Department of Molecular and Cellular Biology, Harvard University, Cambridge, Massachusetts, USA
Anti-plant Chemical Warfare: From Charles and Francis Darwin to Richard Nixon
In their 1880 book „The Power of Movement in Plants“, Charles Darwin and his son Francis describe experiments in which oat and other seedlings exposed to light bend toward the light but do not do so if the tip of the seedling is shielded. Observing that the bending occurs a short distance from the tip, they concluded that „…some influence is transmitted from the upper to the lower part, causing the latter to bend.“ In the 1930s at the California Institute of Technology, indole-3-acetic acid was shown to be such an „influence“.
During WWII in the US and the UK, synthetic analogs of indole-3-acetic acid were screened for herbicidal activity in order to select anti-plant agents for military use–clearing vegetation and destroying food crops–leading to the choice of a mixture of the isopropyl esters of 2,4-dichlorophenoxyacetic acid and 2,4,5-trichlorophenoxyacetic acid.
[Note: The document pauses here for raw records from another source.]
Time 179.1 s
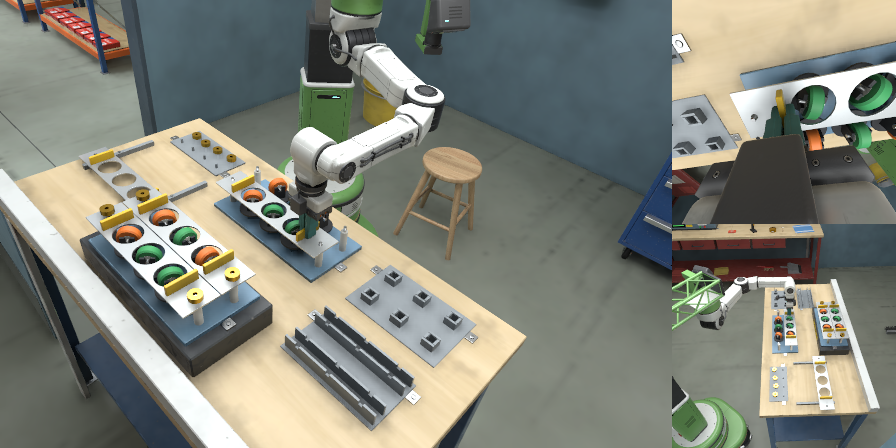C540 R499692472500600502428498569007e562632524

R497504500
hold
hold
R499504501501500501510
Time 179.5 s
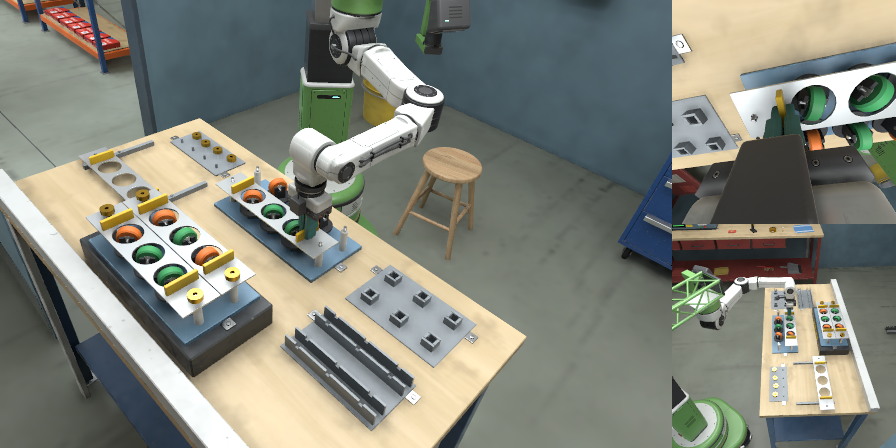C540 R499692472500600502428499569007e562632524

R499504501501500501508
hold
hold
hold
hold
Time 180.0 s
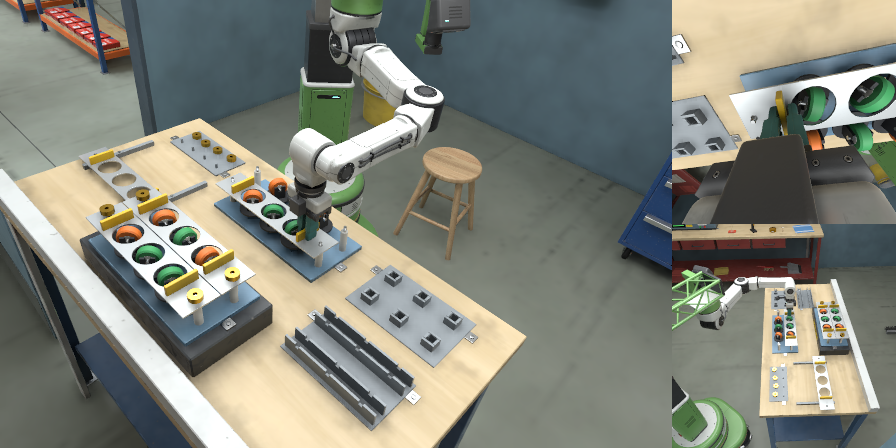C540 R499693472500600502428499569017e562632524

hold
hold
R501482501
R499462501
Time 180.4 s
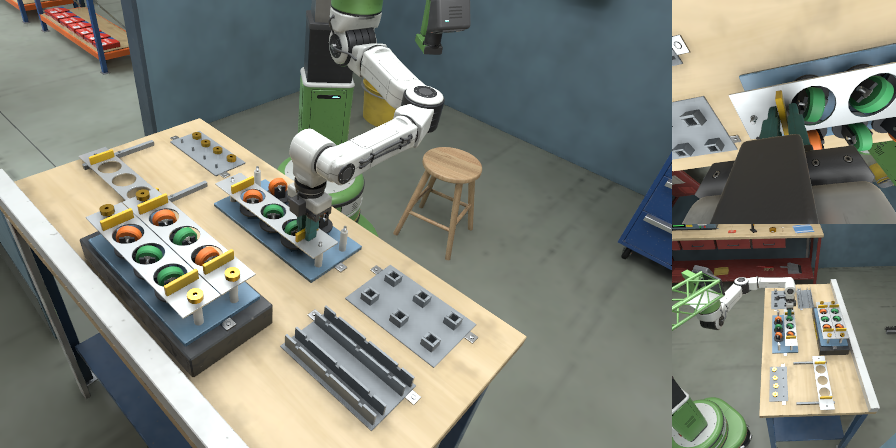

Produced in quantity but not used during the war, such anti-plant agents were first used for destroying crops and reducing vegetation by the UK in Malaya during the 1940s and 1950s and later by Portugal in Angola. Agent Orange, a mixture of the n-butyl esters of 2,4-D and 2,4,5-T, and other herbicides, were used on a large scale by the US for defoliation and crop destruction in the Republic of Vietnam during 1961-70. Toward the end of that period, faced with increasing public and official concern over possible health effects and environmental damage and with skepticism regarding military utility, US President Richard Nixon in December 1970 ordered a rapid „phase-out“ of herbicide operations.
In this talk I will address some of the factors that led to large-scale anti-plant chemical warfare in the Vietnam war and to its eventual termination.